Antibodies to hnRNPA / B are mainly found in patients with RA, SLE, and MCTD. Other connective tissue diseases, especially in progressive systemic sclerosis (pSS), are rarely detected. In SLE, hnRNPA / B antibody, especially hnRNPAl antibody is closely related to U1-snRNP and / or Sm antibody. Because anti-U1-snRNP antibody can be detected in 20% to 30% of SLE and all MCTD patients, but it is rare in RA patients. Usually anti-hnRNP A / B and anti-UlsnRNP in the serum of RA patients do not appear at the same time. JIANGMEN XINXIN METAL PRODUCTS CO., LTD. , https://www.bbqoutdoorgrill.com
Anti-hnRNP-A2 / RA33 can appear early in the onset of RA, so it is helpful for early diagnosis, especially when the serum RF is negative. If the antibody is not detected, 'RA cannot be excluded. A positive hnRNPA / B antibody can exclude other joint diseases, such as psoriatic arthritis, ankylosing spondylitis and osteoarthritis. Although the role of anti-hnRNP A / B in the diagnosis of SLE and MCTD is still unclear, it can provide information for auxiliary diagnosis when anti-U1snRNP is weakly positive or the response is unclear.

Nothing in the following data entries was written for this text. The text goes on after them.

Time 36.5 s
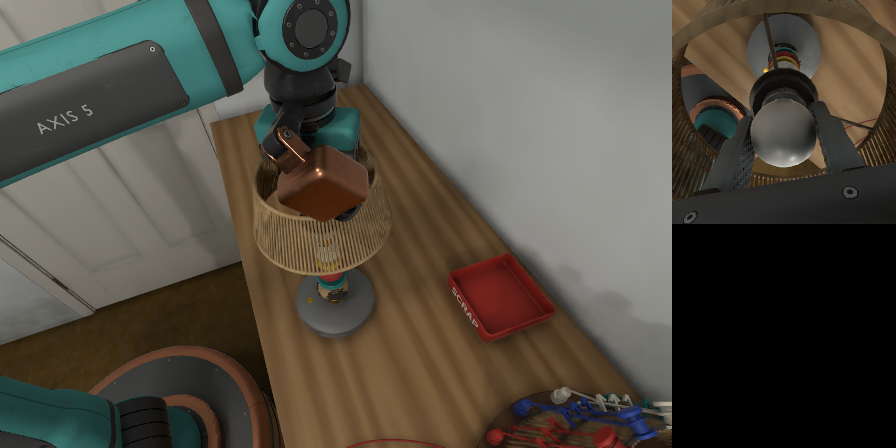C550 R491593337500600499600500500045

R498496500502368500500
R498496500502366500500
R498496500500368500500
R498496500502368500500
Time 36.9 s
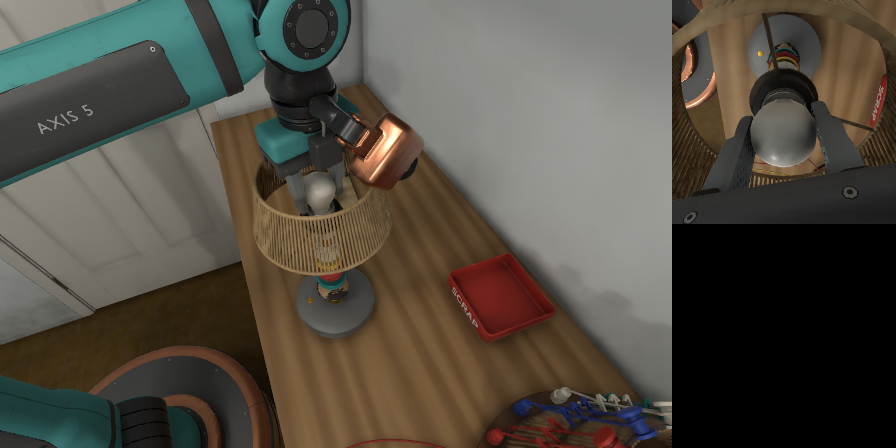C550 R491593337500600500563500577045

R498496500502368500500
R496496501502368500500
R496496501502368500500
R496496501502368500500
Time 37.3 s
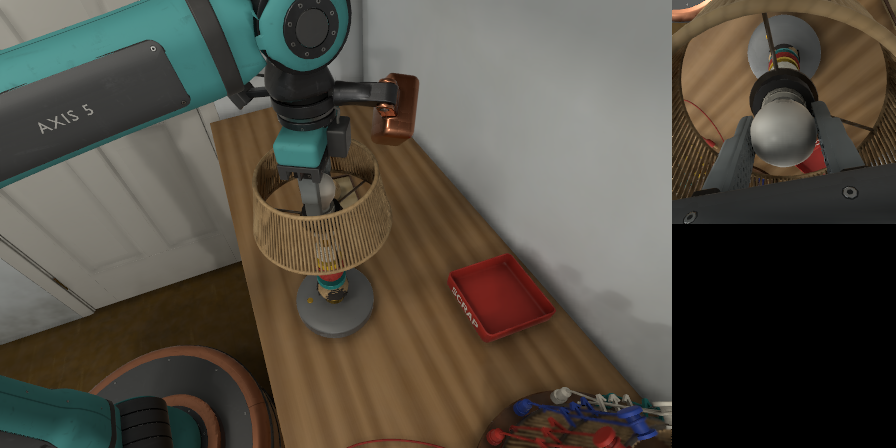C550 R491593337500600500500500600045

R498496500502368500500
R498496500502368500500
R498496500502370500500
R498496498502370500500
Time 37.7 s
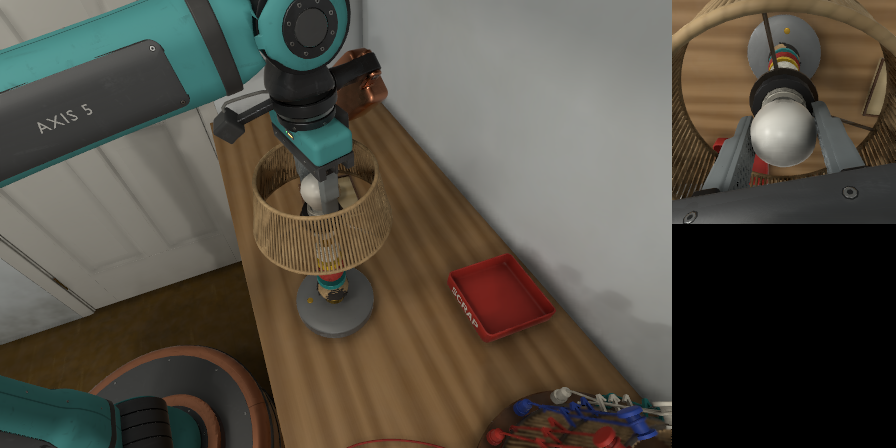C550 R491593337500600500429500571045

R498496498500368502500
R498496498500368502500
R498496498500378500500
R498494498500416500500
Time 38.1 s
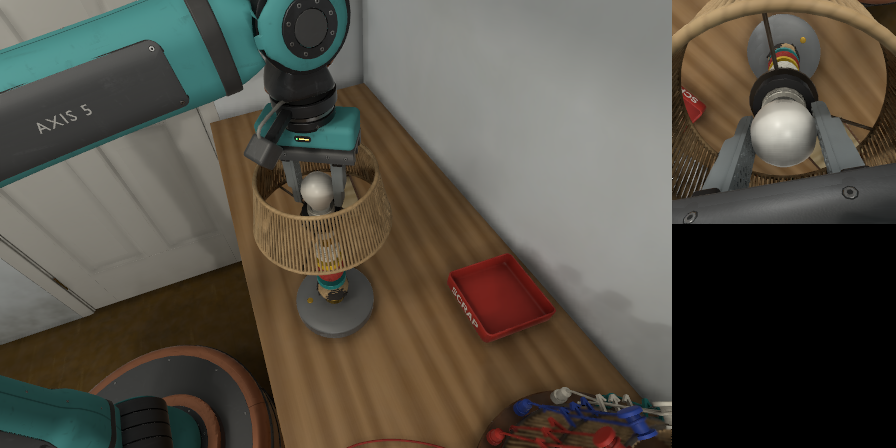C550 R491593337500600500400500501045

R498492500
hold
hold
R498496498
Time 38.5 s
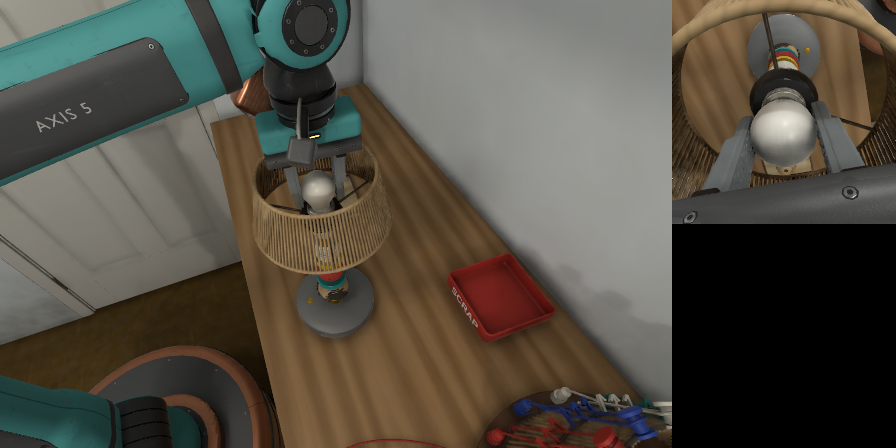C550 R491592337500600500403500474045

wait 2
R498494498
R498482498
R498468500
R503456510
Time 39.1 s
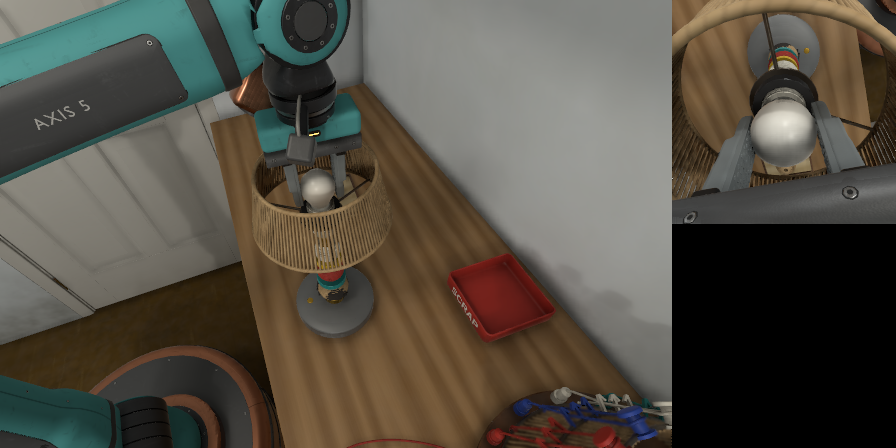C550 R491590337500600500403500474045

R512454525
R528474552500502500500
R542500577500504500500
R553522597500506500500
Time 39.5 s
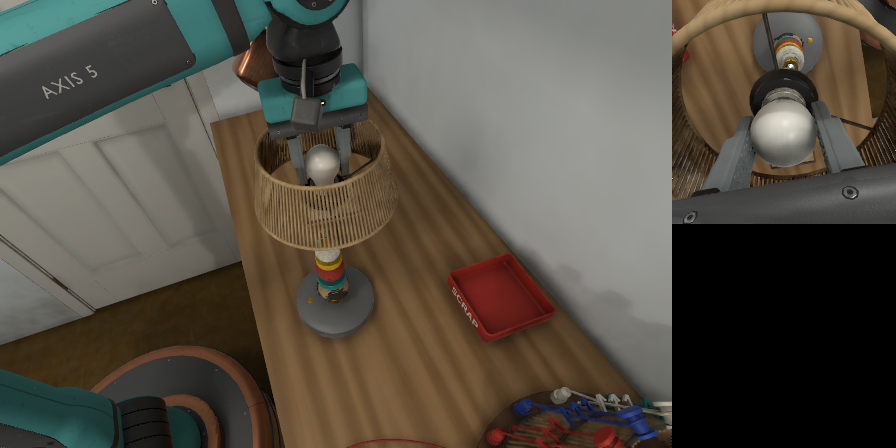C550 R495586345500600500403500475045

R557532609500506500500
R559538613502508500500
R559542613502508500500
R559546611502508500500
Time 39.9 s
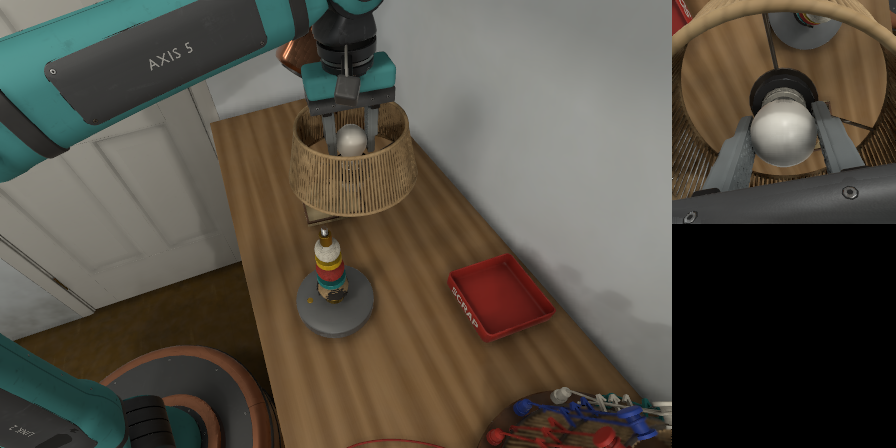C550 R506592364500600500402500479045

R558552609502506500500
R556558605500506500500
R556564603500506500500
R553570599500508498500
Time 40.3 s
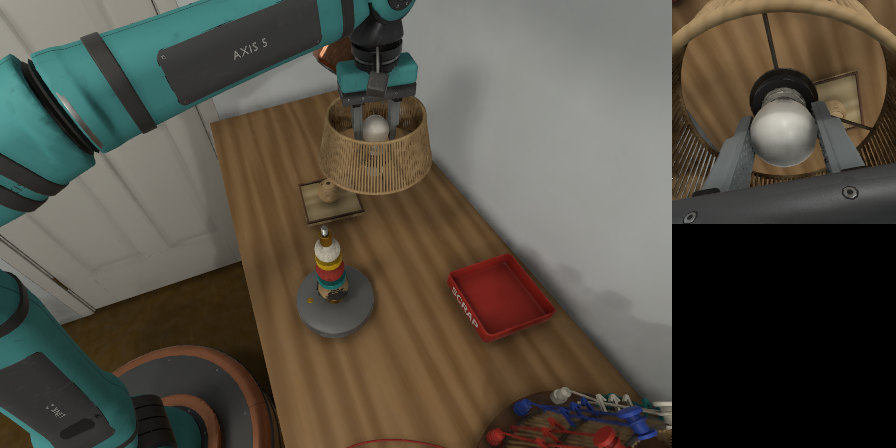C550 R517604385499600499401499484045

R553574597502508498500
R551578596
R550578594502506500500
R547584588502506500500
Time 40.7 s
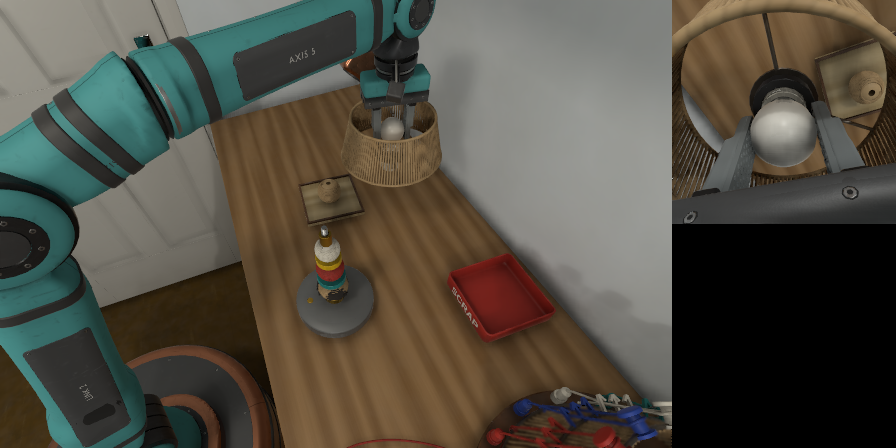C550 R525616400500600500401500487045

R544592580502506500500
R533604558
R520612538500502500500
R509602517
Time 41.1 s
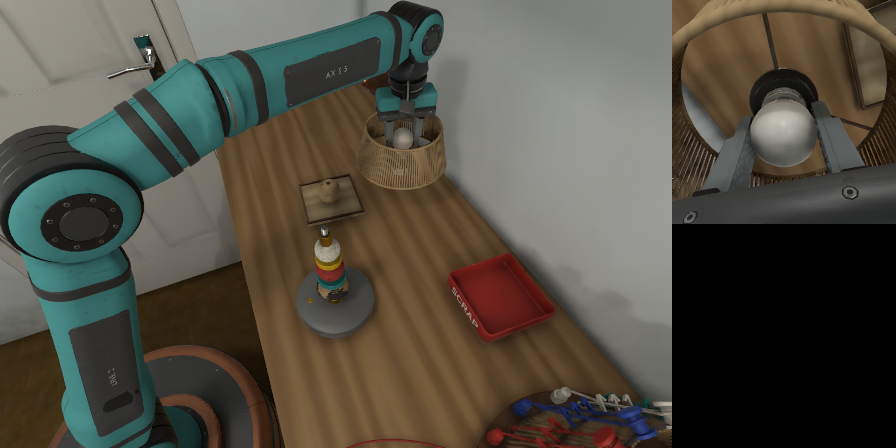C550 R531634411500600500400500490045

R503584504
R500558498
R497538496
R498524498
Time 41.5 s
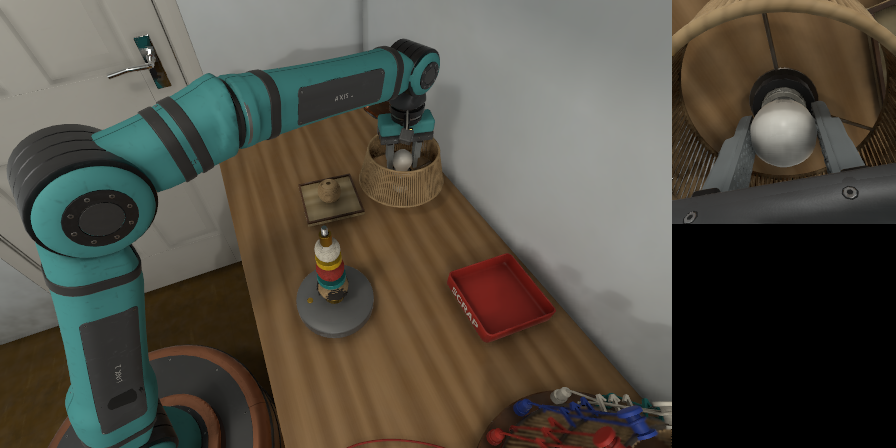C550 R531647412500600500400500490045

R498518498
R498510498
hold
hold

The appearance of anti-hnRNP-A2 / RA33 has nothing to do with age, gender and disease stage. However, the positive rate is different in different populations. Compared with patients in central and western Europe, the RA33 positivity rate is very low among RA patients in Finland and Greece, while it is higher among non-Caucasian SLE patients.
In addition, the anti-hnRNP A / B protein has nothing to do with the activity and stage of the disease, and the antibody remains positive after remission. However, patients receiving steroid therapy for a long time, RA positive rate decreased.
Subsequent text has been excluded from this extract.